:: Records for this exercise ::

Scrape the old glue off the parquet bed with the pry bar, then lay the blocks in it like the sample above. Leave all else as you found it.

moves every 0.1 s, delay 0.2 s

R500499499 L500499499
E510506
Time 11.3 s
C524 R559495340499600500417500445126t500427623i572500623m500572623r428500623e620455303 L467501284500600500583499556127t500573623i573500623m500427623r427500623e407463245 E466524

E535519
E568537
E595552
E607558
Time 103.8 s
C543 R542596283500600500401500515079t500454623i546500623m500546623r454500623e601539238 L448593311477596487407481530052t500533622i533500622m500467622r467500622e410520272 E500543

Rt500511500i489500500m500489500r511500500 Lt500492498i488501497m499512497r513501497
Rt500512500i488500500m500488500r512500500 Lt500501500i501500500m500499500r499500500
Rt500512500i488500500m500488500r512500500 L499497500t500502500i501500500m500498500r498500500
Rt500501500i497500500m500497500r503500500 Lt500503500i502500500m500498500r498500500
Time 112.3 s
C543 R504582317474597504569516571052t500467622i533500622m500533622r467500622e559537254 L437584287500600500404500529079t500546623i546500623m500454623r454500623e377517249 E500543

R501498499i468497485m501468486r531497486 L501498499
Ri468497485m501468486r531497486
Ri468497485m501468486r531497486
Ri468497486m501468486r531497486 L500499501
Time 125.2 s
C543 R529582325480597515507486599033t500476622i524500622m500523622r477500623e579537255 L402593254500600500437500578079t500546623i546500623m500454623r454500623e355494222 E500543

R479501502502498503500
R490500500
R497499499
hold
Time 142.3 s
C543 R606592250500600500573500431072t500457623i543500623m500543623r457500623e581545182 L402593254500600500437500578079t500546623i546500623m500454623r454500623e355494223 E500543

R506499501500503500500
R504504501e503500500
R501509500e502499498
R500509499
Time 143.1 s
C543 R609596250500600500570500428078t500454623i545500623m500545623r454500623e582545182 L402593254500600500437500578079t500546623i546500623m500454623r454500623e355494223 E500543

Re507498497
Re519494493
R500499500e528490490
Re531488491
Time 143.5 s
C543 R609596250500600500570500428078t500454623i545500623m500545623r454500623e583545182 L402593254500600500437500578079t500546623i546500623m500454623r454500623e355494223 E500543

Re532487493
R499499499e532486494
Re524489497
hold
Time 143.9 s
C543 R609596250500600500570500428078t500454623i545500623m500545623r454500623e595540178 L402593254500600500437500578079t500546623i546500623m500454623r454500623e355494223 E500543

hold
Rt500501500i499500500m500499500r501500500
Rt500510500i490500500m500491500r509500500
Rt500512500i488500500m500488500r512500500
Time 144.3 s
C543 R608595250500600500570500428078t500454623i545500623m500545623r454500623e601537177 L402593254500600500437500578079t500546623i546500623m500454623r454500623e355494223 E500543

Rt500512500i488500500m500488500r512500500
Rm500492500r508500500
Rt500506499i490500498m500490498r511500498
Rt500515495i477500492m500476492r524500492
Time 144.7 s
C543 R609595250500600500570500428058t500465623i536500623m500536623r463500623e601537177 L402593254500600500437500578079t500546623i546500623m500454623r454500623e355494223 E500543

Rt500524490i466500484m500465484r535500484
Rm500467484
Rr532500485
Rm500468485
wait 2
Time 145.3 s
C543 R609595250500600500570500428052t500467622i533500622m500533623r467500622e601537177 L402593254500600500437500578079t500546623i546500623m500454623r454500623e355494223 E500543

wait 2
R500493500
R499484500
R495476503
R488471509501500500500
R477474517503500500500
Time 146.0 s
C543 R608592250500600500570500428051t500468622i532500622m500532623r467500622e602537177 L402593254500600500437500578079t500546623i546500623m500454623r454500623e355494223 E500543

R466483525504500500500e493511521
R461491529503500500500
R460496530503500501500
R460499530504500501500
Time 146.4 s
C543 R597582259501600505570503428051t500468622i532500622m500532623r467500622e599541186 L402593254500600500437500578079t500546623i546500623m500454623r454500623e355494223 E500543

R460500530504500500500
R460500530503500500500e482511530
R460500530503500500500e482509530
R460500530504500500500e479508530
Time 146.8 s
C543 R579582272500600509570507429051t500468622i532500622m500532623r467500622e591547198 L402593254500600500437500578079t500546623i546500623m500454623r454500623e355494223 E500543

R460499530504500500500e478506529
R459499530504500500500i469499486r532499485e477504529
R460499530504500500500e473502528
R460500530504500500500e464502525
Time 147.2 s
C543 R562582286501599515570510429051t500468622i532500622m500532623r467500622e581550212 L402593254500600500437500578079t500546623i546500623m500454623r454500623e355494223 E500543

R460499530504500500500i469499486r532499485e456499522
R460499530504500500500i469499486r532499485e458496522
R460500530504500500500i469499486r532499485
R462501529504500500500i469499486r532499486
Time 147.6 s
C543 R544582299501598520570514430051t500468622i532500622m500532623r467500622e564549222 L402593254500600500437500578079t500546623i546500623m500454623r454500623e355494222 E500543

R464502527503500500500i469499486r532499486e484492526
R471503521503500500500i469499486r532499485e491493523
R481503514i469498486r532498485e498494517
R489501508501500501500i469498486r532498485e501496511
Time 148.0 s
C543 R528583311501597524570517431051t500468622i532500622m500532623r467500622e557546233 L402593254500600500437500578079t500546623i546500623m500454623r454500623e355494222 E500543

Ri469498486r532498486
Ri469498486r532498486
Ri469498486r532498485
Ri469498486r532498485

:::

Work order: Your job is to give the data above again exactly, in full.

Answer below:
Scrape the old glue off the parquet bed with the pry bar, then lay the blocks in it like the sample above. Leave all else as you found it.

moves every 0.1 s, delay 0.2 s

R500499499 L500499499
E510506
Time 11.3 s
C524 R559495340499600500417500445126t500427623i572500623m500572623r428500623e620455303 L467501284500600500583499556127t500573623i573500623m500427623r427500623e407463245 E466524

E535519
E568537
E595552
E607558
Time 103.8 s
C543 R542596283500600500401500515079t500454623i546500623m500546623r454500623e601539238 L448593311477596487407481530052t500533622i533500622m500467622r467500622e410520272 E500543

Rt500511500i489500500m500489500r511500500 Lt500492498i488501497m499512497r513501497
Rt500512500i488500500m500488500r512500500 Lt500501500i501500500m500499500r499500500
Rt500512500i488500500m500488500r512500500 L499497500t500502500i501500500m500498500r498500500
Rt500501500i497500500m500497500r503500500 Lt500503500i502500500m500498500r498500500
Time 112.3 s
C543 R504582317474597504569516571052t500467622i533500622m500533622r467500622e559537254 L437584287500600500404500529079t500546623i546500623m500454623r454500623e377517249 E500543

R501498499i468497485m501468486r531497486 L501498499
Ri468497485m501468486r531497486
Ri468497485m501468486r531497486
Ri468497486m501468486r531497486 L500499501
Time 125.2 s
C543 R529582325480597515507486599033t500476622i524500622m500523622r477500623e579537255 L402593254500600500437500578079t500546623i546500623m500454623r454500623e355494222 E500543

R479501502502498503500
R490500500
R497499499
hold
Time 142.3 s
C543 R606592250500600500573500431072t500457623i543500623m500543623r457500623e581545182 L402593254500600500437500578079t500546623i546500623m500454623r454500623e355494223 E500543

R506499501500503500500
R504504501e503500500
R501509500e502499498
R500509499
Time 143.1 s
C543 R609596250500600500570500428078t500454623i545500623m500545623r454500623e582545182 L402593254500600500437500578079t500546623i546500623m500454623r454500623e355494223 E500543

Re507498497
Re519494493
R500499500e528490490
Re531488491
Time 143.5 s
C543 R609596250500600500570500428078t500454623i545500623m500545623r454500623e583545182 L402593254500600500437500578079t500546623i546500623m500454623r454500623e355494223 E500543

Re532487493
R499499499e532486494
Re524489497
hold
Time 143.9 s
C543 R609596250500600500570500428078t500454623i545500623m500545623r454500623e595540178 L402593254500600500437500578079t500546623i546500623m500454623r454500623e355494223 E500543

hold
Rt500501500i499500500m500499500r501500500
Rt500510500i490500500m500491500r509500500
Rt500512500i488500500m500488500r512500500
Time 144.3 s
C543 R608595250500600500570500428078t500454623i545500623m500545623r454500623e601537177 L402593254500600500437500578079t500546623i546500623m500454623r454500623e355494223 E500543

Rt500512500i488500500m500488500r512500500
Rm500492500r508500500
Rt500506499i490500498m500490498r511500498
Rt500515495i477500492m500476492r524500492
Time 144.7 s
C543 R609595250500600500570500428058t500465623i536500623m500536623r463500623e601537177 L402593254500600500437500578079t500546623i546500623m500454623r454500623e355494223 E500543

Rt500524490i466500484m500465484r535500484
Rm500467484
Rr532500485
Rm500468485
wait 2
Time 145.3 s
C543 R609595250500600500570500428052t500467622i533500622m500533623r467500622e601537177 L402593254500600500437500578079t500546623i546500623m500454623r454500623e355494223 E500543

wait 2
R500493500
R499484500
R495476503
R488471509501500500500
R477474517503500500500
Time 146.0 s
C543 R608592250500600500570500428051t500468622i532500622m500532623r467500622e602537177 L402593254500600500437500578079t500546623i546500623m500454623r454500623e355494223 E500543

R466483525504500500500e493511521
R461491529503500500500
R460496530503500501500
R460499530504500501500
Time 146.4 s
C543 R597582259501600505570503428051t500468622i532500622m500532623r467500622e599541186 L402593254500600500437500578079t500546623i546500623m500454623r454500623e355494223 E500543

R460500530504500500500
R460500530503500500500e482511530
R460500530503500500500e482509530
R460500530504500500500e479508530
Time 146.8 s
C543 R579582272500600509570507429051t500468622i532500622m500532623r467500622e591547198 L402593254500600500437500578079t500546623i546500623m500454623r454500623e355494223 E500543

R460499530504500500500e478506529
R459499530504500500500i469499486r532499485e477504529
R460499530504500500500e473502528
R460500530504500500500e464502525
Time 147.2 s
C543 R562582286501599515570510429051t500468622i532500622m500532623r467500622e581550212 L402593254500600500437500578079t500546623i546500623m500454623r454500623e355494223 E500543

R460499530504500500500i469499486r532499485e456499522
R460499530504500500500i469499486r532499485e458496522
R460500530504500500500i469499486r532499485
R462501529504500500500i469499486r532499486
Time 147.6 s
C543 R544582299501598520570514430051t500468622i532500622m500532623r467500622e564549222 L402593254500600500437500578079t500546623i546500623m500454623r454500623e355494222 E500543

R464502527503500500500i469499486r532499486e484492526
R471503521503500500500i469499486r532499485e491493523
R481503514i469498486r532498485e498494517
R489501508501500501500i469498486r532498485e501496511
Time 148.0 s
C543 R528583311501597524570517431051t500468622i532500622m500532623r467500622e557546233 L402593254500600500437500578079t500546623i546500623m500454623r454500623e355494222 E500543

Ri469498486r532498486
Ri469498486r532498486
Ri469498486r532498485
Ri469498486r532498485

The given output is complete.